So in terms of governance it’s those things that keep management awake at night. They want to know who’s got access to what, what they can do, on what boxes, with what assets and what the risk is to data exposure. When we want to push out the next release they want to know the impact if it screws up, that we’ve got a back-out plan for when it does and that we’ve tested it – the release, the install plan and the back-out. In short, they’re going to be a complete pain in the backside. For good reason.

But can we rethink our environments around these concerns and does this help? If we can demonstrate to management that we’ve met these needs then why shouldn’t they let us reduce, remove and recycle environments at will?

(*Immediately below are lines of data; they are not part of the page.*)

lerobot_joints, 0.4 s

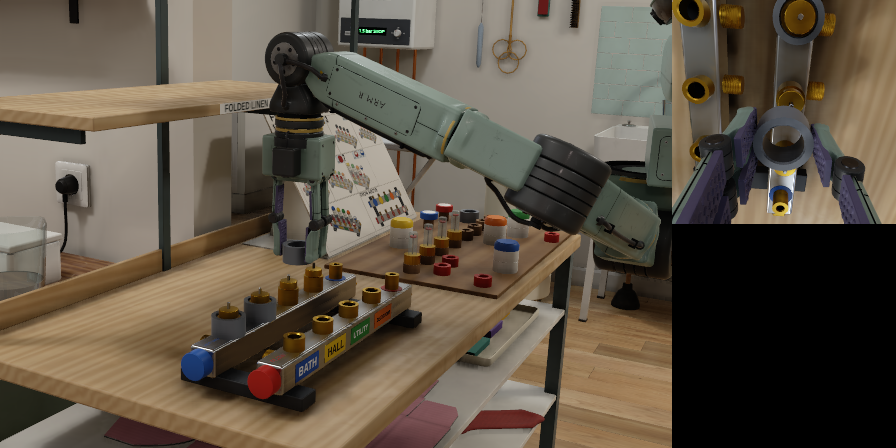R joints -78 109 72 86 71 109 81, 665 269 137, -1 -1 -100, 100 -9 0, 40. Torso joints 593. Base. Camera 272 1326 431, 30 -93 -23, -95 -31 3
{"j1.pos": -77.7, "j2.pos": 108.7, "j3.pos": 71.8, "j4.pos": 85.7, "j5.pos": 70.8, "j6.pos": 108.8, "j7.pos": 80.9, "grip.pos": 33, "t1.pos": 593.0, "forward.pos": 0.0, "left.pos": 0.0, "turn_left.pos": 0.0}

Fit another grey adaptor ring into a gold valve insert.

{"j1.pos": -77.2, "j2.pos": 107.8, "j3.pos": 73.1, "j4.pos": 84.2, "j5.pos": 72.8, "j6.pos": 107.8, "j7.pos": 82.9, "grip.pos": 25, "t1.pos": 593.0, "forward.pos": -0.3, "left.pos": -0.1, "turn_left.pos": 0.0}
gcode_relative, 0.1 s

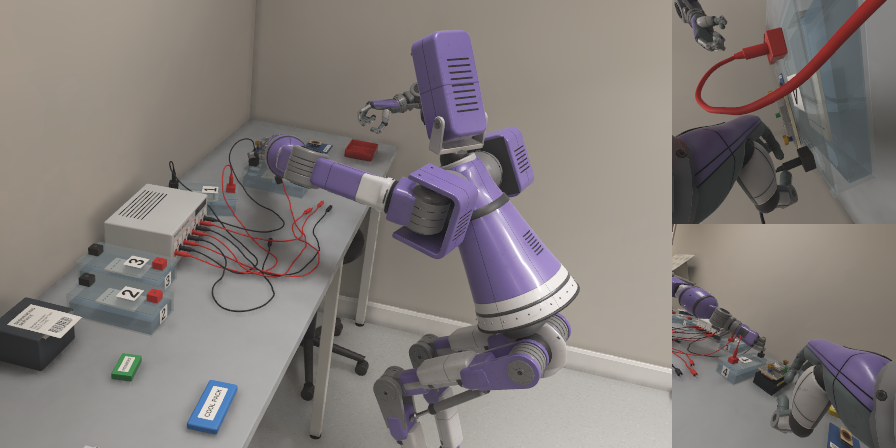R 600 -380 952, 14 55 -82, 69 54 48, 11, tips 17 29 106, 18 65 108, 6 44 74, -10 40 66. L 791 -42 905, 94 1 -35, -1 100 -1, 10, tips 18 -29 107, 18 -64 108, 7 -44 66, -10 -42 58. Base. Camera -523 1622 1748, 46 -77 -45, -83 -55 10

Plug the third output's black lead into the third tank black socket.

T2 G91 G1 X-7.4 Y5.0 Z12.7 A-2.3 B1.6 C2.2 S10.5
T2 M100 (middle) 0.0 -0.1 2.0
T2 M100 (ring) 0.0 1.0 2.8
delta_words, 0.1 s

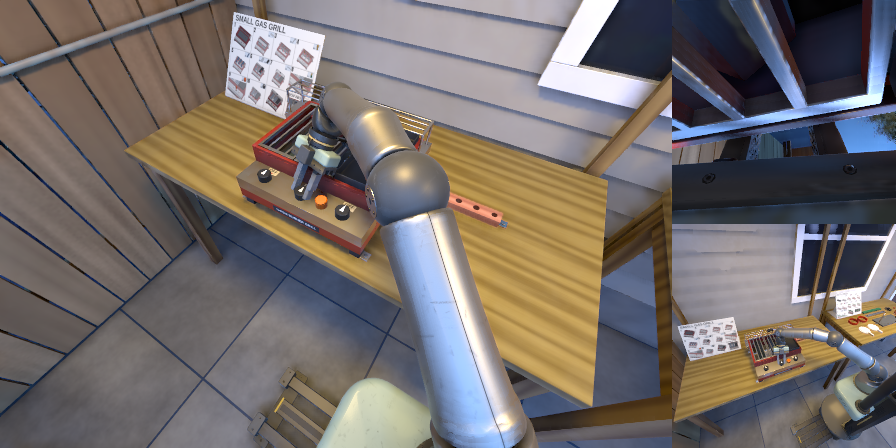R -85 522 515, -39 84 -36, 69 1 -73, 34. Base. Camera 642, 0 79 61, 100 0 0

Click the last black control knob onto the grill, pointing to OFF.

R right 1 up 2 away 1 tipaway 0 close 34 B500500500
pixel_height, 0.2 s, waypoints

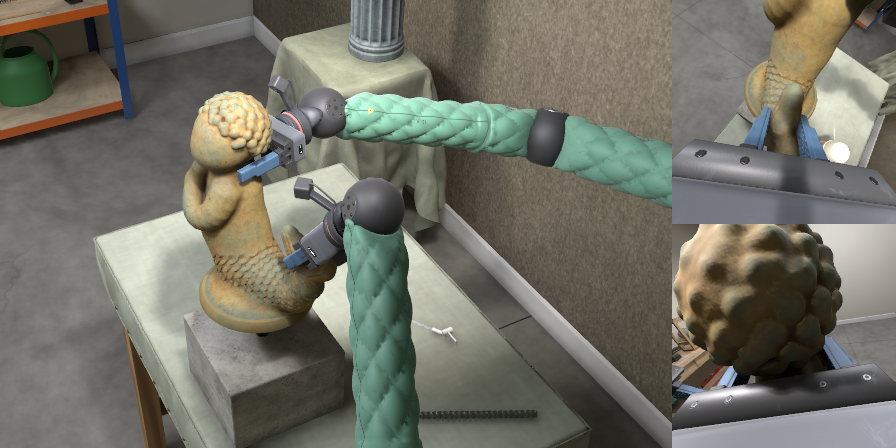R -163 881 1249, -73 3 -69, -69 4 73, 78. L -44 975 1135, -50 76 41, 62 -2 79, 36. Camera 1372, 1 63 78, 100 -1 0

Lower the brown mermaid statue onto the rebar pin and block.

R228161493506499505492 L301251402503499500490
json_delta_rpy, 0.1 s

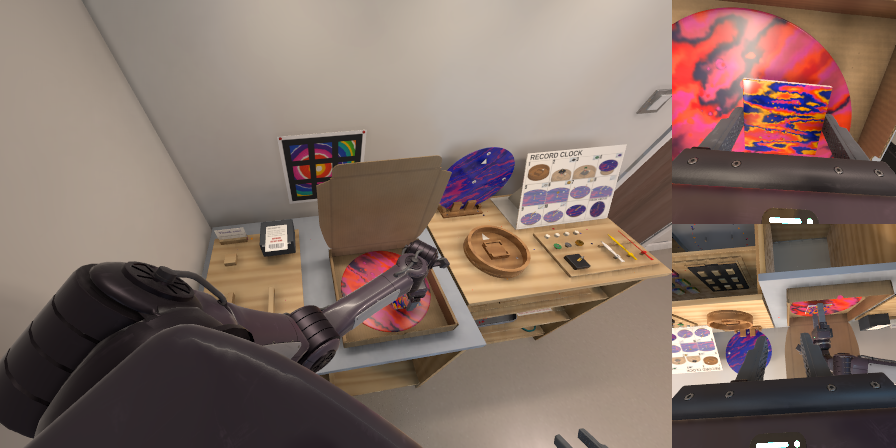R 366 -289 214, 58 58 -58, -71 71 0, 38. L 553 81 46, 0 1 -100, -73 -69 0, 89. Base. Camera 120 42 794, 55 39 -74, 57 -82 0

Production and stand-by will have to be secure and the truth. But the impact if stand-by goes down isn’t the same. There’s a risk if prod falls over but that’s not the same thing. So allowing data-analysts access to stand-by to run all sorts of wild and crazy queries may not be an issue unless prod falls flat on its face – a risk some will be willing to take to make more use of the tin and avoid environment spread. Better still, if the data in question isn’t sensitive or is just internal-use-only then why not mirror a copy into dev environments to provide a more realistic test data-set for developers?

And if the data is sensitive? Anonymise it and use that; or a decent sample of it, in dev and test environments. Doing so will improve the quality of code by increasing the likelihood developers will detect patterns and edge-cases sooner in the development cycle.

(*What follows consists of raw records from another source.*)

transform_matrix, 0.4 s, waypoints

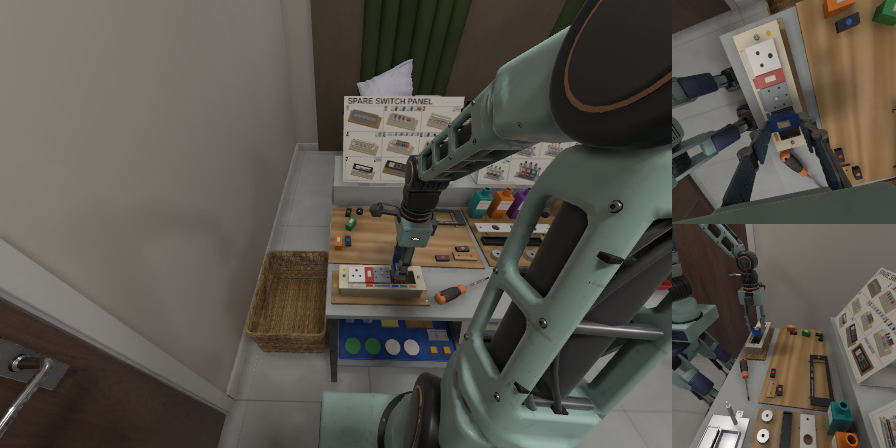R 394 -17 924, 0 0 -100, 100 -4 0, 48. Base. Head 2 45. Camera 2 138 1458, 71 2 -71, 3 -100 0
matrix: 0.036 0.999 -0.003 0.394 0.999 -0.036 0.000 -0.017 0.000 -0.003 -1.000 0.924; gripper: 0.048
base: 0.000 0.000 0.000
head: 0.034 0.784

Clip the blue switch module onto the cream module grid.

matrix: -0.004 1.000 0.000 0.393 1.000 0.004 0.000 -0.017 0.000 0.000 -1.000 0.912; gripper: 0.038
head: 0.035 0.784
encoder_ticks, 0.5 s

In terms of impact, If the impact to the business of an application outage is low then why insist on the full range of environments when frankly one or two will do? Many internal applications are only used 9 to 5 and have an RTO and RPO of in excess of 24 hrs. The business need to clearly understand what they’re agreeing to but ultimately it’s their $’s we’re spending and once they realise the cost they may be all too willing to take the risk. Having five different environments for every application for the sake of consistency alone isn’t justifiable.

And not all truths are equal. Some components don’t need the same rigour as others and may have lower impact to the business if they’re degraded to some degree. Allowing some components; especially expensive ones, to have fewer environments may complicate topologies and reduce the general comprehensiveness of the system but if we can justify it then so be it. We do though need to make sure this is very clearly understood by all involved else chaos can ensue – especially if some instances span environments (here be dragons).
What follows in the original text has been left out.